尾羽と翼は暗い褐色で外縁がオリーブ色、背面は灰色がかった暗いオリーブ色をしています。

腹側は淡い黄色、翼の脇は灰色っぽい羽毛があり、頭部は若干黄色みがかったオリーブ色ですが、額にT字状の黒い帯模様と目の後方から頬にかけて三角形の黒い模様があります。

目の周りが白いメジロと違い、目の周りに黒い羽毛があるため「メグロ」と名付けられました。クチバシは黒いですが、根元の両端に黄色い模様があり、足は青灰色です。

食性は雑食性でガガンボやクモ等を捕食する以外に花の蜜や花粉、果実も好んで食べていたとされています。

普段は群れを作って生活しており、「ヒーヨヒーヨ」と鳴くそうですが、警戒すると「キキキ…」と鳴いたそうです。

好奇心が旺盛なため、人のすぐ近くまで飛んでくる事もあったという話も残っています。

聟島では5月頃に繁殖期を迎え、淡い青緑色に灰褐色〜紫褐色の斑状の模様がある卵を産卵したそうです。

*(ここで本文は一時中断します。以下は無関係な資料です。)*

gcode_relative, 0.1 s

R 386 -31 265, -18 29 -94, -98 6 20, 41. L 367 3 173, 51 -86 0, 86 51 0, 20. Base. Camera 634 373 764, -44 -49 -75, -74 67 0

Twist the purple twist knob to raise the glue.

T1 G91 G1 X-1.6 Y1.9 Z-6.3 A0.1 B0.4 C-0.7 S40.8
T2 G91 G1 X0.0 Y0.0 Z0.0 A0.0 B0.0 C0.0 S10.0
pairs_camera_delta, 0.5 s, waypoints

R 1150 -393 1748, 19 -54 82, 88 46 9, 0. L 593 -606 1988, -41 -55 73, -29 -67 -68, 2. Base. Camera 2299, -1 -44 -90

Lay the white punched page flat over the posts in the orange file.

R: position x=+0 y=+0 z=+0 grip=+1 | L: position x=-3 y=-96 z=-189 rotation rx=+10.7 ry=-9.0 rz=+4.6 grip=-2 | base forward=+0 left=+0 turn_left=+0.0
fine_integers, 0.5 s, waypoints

巣は島内にあるクロテツやモクタチバナ、シマシャリンバイ等が茂る林の中で作られ、枯れ葉やタコノキの繊維、ヤギの毛や別種の鳥類の羽毛を材料にしていました。

「ムコジマメグロ」の分布・生息地

小笠原諸島の聟島、媒島、父島に生息していたとされており、名前の元になった聟島では海岸付近にあるシマボウの林や内陸部のオガサワラタコノキの林に生息していたという記録があります。

「ムコジマメグロ」の絶滅した原因

主な絶滅原因はムコジマメグロの生息地に人間が入植し、土地の開発を行った事で繁殖や餌の場所を奪われた事が原因と考えられています。

1828年には父島で標本が採取されましたが、それ以降は1910年11月まで新たな標本が採取される事はありませんでした。

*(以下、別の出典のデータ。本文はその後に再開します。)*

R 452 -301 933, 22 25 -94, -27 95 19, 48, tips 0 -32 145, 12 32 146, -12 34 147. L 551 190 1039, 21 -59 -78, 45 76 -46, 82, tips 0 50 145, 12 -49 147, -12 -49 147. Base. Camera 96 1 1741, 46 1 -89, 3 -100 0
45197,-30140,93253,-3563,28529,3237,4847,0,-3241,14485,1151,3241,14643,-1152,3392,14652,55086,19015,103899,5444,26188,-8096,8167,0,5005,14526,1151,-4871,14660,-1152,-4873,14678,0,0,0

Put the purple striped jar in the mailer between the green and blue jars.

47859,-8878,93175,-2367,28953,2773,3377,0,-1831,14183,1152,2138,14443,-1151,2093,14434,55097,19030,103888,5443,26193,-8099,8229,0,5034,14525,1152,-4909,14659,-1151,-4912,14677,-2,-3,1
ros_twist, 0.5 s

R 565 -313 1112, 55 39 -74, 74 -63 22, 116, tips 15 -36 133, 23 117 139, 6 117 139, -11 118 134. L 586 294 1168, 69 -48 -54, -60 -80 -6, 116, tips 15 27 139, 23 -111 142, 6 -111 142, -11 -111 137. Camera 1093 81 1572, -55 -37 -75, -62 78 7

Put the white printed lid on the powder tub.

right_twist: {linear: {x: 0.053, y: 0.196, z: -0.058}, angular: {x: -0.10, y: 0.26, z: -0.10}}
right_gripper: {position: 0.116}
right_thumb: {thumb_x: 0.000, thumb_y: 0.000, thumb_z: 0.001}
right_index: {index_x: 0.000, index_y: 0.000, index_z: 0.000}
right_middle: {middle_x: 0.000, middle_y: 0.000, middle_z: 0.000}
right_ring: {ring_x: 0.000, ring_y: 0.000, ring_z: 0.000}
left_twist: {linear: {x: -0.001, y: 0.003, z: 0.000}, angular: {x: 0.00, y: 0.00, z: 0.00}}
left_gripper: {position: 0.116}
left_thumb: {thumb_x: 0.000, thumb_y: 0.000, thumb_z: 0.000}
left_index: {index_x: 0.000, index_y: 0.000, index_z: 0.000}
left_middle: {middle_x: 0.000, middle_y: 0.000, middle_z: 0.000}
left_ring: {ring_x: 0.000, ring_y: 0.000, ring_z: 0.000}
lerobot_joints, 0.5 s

聟島、媒島では1889年にそれぞれ標本が採取されました。

しかし、媒島は1930年1月に標本採取のために人員が送られましたが、すでにムコジマメグロの姿は無く、絶滅した事を確認しています。

聟島の個体はこの時点ではまだ生息が確認されており、5月には巣や幼鳥も採取され、ムコジマメグロの繁殖を確認したそうです。しかし、それを皮切りに聟島で確認される事はありませんでした。

1941〜1942年には聟島でメグロの姿を見なくなったという記録もあり、ムコジマメグロは絶滅したと考えられるようになりました。

「ムコジマメグロ」の生き残りの可能性

すでに絶滅したと考えられているムコジマメグロですが、戦後、東京都立の大学からやって来た調査隊がその姿を確認しているという記録が残っています。

写真やスケッチ等の詳しい証拠がないため確実にムコジマメグロなのかは不明です。

しかし、確証は無くてもメグロの発見は奇跡なので、もしかしたら島内に残された林の中で細々と暮らしているのかも知れません。

今ではこの貴重な姿は国立科学博物館で見る事ができます。標本ではありますが、その悲しくも可愛らしい姿は人と動物の関わり方を考えさせるキッカケになり得ると思います。